Molecular Biology Division, Bhabha Atomic Research Centre, Mumbai, India ; Division of Infectious Disease, Brigham and Women's Hospital, Department of Microbiology and Immunobiology, Harvard Medical School, and HHMI, Boston, Massachusetts, United States of America.

Published: December 2014

PprA is known to contribute to Deinococcus radiodurans' remarkable capacity to survive a variety of genotoxic assaults. The molecular bases for PprA's role(s) in the maintenance of the damaged D. radiodurans genome are incompletely understood, but PprA is thought to promote D. radiodurans's capacity for DSB repair. PprA is found in a multiprotein DNA processing complex along with an ATP type DNA ligase, and the D. radiodurans toposiomerase IB (DraTopoIB) as well as other proteins. Here, we show that PprA is a key contributor to D. radiodurans resistance to nalidixic acid (Nal), an inhibitor of topoisomerase II. Growth of wild type D. radiodurans and a pprA mutant were similar in the absence of exogenous genotoxic insults; however, the pprA mutant exhibited marked growth delay and a higher frequency of anucleate cells following treatment with DNA-damaging agents.
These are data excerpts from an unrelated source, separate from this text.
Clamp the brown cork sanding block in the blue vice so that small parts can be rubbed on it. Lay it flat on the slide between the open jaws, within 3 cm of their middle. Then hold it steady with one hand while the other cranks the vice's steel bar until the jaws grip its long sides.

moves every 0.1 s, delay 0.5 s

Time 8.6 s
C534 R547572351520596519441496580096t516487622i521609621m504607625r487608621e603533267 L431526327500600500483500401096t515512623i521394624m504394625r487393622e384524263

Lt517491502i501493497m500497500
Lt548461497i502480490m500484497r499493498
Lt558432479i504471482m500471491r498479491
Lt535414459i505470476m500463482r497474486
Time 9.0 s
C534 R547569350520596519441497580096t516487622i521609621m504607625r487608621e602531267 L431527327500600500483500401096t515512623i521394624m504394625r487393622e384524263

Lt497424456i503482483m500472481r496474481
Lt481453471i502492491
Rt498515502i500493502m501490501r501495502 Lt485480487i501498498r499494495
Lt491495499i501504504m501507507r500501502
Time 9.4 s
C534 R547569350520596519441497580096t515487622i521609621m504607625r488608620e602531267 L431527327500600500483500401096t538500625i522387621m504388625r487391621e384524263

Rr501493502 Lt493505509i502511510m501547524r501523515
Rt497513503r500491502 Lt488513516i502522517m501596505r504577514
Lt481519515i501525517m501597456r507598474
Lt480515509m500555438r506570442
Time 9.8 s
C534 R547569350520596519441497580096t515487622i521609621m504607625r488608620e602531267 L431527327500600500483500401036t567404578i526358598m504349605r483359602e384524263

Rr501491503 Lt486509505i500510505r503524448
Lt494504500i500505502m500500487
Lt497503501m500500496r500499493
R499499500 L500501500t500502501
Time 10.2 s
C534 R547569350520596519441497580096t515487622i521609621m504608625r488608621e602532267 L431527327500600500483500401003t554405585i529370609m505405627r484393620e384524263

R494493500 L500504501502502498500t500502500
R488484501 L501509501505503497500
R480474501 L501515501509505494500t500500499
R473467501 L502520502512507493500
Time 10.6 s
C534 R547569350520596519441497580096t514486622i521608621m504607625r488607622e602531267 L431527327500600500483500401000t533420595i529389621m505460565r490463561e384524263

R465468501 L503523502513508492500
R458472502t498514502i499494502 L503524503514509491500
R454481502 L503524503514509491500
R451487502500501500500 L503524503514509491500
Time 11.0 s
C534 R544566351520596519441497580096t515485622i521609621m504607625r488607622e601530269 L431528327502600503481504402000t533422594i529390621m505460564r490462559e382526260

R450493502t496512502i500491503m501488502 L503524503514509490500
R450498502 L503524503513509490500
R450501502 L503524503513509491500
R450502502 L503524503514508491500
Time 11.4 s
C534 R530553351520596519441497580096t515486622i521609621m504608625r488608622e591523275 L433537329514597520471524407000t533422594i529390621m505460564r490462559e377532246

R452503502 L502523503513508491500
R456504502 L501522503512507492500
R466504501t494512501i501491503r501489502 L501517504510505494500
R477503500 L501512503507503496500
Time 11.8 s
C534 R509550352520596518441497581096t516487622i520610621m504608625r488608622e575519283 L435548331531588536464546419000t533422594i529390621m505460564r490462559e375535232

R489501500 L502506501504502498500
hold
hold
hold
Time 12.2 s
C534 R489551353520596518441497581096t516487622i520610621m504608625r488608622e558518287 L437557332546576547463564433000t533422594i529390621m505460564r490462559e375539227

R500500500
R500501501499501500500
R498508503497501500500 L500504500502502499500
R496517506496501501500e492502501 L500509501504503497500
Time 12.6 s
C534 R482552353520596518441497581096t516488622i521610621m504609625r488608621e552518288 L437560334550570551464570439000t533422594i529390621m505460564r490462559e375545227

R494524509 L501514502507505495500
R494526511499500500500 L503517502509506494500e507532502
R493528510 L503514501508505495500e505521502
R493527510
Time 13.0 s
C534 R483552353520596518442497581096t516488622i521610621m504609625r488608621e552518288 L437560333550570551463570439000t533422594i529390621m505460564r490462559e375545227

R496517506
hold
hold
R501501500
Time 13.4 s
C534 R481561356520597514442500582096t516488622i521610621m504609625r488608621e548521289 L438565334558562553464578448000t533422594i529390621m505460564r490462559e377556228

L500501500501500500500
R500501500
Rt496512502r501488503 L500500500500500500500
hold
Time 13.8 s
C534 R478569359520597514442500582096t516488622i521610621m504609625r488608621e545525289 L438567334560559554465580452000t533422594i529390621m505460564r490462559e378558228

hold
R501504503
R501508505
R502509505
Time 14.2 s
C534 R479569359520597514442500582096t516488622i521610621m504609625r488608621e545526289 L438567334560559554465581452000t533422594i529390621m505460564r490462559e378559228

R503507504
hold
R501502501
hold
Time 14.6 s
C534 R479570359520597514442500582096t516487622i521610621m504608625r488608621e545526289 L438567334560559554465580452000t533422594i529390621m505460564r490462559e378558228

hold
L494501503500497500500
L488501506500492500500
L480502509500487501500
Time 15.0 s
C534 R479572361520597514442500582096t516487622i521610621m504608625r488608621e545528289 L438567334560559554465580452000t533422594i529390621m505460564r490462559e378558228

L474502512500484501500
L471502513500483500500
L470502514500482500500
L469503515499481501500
We show that PprA interacts with both DraTopoIB and the Gyrase A subunit (DraGyrA) in vivo and that purified PprA enhances DraTopoIB catalysed relaxation of supercoiled DNA. Thus, besides promoting DNA repair, our findings suggest that PprA also contributes to preserving the integrity of the D. radiodurans genome following DNA damage by interacting with DNA topoisomerases and by facilitating the actions of DraTopoIB.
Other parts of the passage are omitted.